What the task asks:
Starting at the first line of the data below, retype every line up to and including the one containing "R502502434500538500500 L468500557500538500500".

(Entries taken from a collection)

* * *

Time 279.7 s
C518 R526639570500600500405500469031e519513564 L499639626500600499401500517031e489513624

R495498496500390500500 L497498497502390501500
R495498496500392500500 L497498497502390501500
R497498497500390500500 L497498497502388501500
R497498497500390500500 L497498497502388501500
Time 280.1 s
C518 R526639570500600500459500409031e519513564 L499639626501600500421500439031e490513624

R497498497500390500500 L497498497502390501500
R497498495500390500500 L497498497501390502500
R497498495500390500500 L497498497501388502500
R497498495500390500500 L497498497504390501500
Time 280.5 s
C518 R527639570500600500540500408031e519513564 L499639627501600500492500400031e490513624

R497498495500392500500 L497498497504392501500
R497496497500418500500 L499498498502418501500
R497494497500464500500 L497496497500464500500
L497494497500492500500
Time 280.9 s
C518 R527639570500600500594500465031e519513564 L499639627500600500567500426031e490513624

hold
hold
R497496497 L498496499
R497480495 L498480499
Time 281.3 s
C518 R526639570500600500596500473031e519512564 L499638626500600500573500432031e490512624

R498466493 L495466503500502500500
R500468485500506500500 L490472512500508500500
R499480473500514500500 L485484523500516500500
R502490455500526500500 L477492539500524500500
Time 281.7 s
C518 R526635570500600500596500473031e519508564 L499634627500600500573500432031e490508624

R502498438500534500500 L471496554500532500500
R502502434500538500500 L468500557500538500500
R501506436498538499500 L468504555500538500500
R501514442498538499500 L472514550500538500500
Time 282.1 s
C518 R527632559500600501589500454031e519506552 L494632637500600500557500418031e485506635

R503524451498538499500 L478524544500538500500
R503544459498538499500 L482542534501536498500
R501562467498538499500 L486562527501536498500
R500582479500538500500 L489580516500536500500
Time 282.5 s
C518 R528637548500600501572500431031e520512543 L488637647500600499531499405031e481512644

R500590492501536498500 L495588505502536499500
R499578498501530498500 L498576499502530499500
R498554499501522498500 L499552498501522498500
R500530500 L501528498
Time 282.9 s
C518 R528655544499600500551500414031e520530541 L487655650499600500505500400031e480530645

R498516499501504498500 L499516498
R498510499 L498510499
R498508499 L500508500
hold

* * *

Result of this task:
Time 279.7 s
C518 R526639570500600500405500469031e519513564 L499639626500600499401500517031e489513624

R495498496500390500500 L497498497502390501500
R495498496500392500500 L497498497502390501500
R497498497500390500500 L497498497502388501500
R497498497500390500500 L497498497502388501500
Time 280.1 s
C518 R526639570500600500459500409031e519513564 L499639626501600500421500439031e490513624

R497498497500390500500 L497498497502390501500
R497498495500390500500 L497498497501390502500
R497498495500390500500 L497498497501388502500
R497498495500390500500 L497498497504390501500
Time 280.5 s
C518 R527639570500600500540500408031e519513564 L499639627501600500492500400031e490513624

R497498495500392500500 L497498497504392501500
R497496497500418500500 L499498498502418501500
R497494497500464500500 L497496497500464500500
L497494497500492500500
Time 280.9 s
C518 R527639570500600500594500465031e519513564 L499639627500600500567500426031e490513624

hold
hold
R497496497 L498496499
R497480495 L498480499
Time 281.3 s
C518 R526639570500600500596500473031e519512564 L499638626500600500573500432031e490512624

R498466493 L495466503500502500500
R500468485500506500500 L490472512500508500500
R499480473500514500500 L485484523500516500500
R502490455500526500500 L477492539500524500500
Time 281.7 s
C518 R526635570500600500596500473031e519508564 L499634627500600500573500432031e490508624

R502498438500534500500 L471496554500532500500
R502502434500538500500 L468500557500538500500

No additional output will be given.